Know Your Business’s Growth Potential

It’s true that a healthy financial history and past stories of success are important for telling the story of your business, but buyers are most interested in the company’s future value. When building a narrative about your business’s growth potential, be sure to address these factors.

  • The current climate of your business’s industry. You should have a deep understanding of if your market is heating up, cooling off, or is somewhere in between.
  • What makes you competitive. Even if your business isn’t in a super hot market, you might have a great service or product that’s been getting attention — be able to tell that story.
  • Where are you located? If you have a brick and mortar store in a high growth area that should absolutely be included in your valuation. For example, coffee shops are in no short supply in Seattle but with more people moving there everyday, even independent businesses can compete next to a Starbucks because of high foot traffic.
  • Room for expansion. It’s possible that your business has untapped potential that you weren’t interested in pursuing (like opening another location or expanding a service offering) that would interest a buyer. Make it clear in your business sales communications that you’ve set the next owner up for success.

Speaking to the Specific Buyer

Depending on whether your buyer plans to have an active or passive ownership in the business, you may need to be able to address different valuation methods when talking about your business. Some of the valuation methods allow for an owner’s salary to be added back as income — active buyers will like the see this and have a picture of what paying themselves a salary will look like. However passive buyers not planning to pay themselves a salary could see this as an expense needed to keep the business running. This is just one scenario of how one element of your business can be a positive or negative for different buyers. The important takeaway is that you need to be able to discuss these elements positively either way.

The Intangibles

Chances are, there’s something about your business that makes it great, but it doesn’t show up on your financial statement — that doesn’t mean it doesn’t have value. Maybe you have a very loyal customer base with stellar Yelp reviews. Or you have long-time employees who plan to stay on and help out the new owner. These are things that can take a buyer from interested to closing the deal.

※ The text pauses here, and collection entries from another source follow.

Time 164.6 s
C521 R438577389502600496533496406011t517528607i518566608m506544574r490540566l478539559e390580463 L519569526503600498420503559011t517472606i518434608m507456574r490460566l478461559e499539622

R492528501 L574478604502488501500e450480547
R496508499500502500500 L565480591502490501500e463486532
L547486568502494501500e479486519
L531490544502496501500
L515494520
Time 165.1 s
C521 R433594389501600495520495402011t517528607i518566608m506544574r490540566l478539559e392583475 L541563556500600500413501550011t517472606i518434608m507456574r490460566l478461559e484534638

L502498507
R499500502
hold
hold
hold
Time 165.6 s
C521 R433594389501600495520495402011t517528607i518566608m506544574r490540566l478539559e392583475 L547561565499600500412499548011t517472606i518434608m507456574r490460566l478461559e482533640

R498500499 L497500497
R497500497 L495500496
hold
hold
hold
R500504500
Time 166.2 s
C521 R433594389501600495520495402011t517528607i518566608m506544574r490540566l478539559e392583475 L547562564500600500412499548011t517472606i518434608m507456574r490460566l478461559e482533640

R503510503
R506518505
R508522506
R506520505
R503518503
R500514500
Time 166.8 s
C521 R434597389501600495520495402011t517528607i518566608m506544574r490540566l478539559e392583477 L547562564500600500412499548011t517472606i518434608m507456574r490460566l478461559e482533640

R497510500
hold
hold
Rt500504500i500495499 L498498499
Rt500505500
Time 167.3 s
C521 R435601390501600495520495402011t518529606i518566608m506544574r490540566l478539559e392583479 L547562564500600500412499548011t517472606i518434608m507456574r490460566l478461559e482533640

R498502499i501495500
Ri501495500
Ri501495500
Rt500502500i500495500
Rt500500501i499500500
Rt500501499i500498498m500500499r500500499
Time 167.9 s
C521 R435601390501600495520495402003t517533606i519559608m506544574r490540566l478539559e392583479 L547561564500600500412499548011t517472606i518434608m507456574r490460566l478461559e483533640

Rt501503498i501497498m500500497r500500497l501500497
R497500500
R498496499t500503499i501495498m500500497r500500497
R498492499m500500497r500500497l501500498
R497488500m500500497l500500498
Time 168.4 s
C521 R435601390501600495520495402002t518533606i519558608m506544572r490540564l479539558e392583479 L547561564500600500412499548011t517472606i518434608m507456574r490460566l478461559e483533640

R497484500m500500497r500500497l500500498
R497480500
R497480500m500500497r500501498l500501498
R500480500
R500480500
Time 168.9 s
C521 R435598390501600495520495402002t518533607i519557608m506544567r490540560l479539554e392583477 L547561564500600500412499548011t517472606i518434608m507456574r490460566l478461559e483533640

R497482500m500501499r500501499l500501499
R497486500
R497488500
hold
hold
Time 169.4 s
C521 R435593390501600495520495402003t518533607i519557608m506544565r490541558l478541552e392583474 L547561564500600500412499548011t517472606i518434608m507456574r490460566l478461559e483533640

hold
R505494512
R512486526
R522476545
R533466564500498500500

As valuable as the intangibles are, their inherent nature can make them easy to miss. Ask your friends, family, and employees what makes your business special and build your story about it.

It can also be a good idea to briefly explain why you’re selling your business. This can help reassure buyers that you aren’t selling because the business is failing. Some common reasons for selling include retirement, interest in another business, or relocation.

No one knows your business better than you do, which is why you’re the perfect person to pitch it to potential buyers. Work out a strategic plan to tell the story of your business and you’ll be set with enough information to excite buyers and brokers.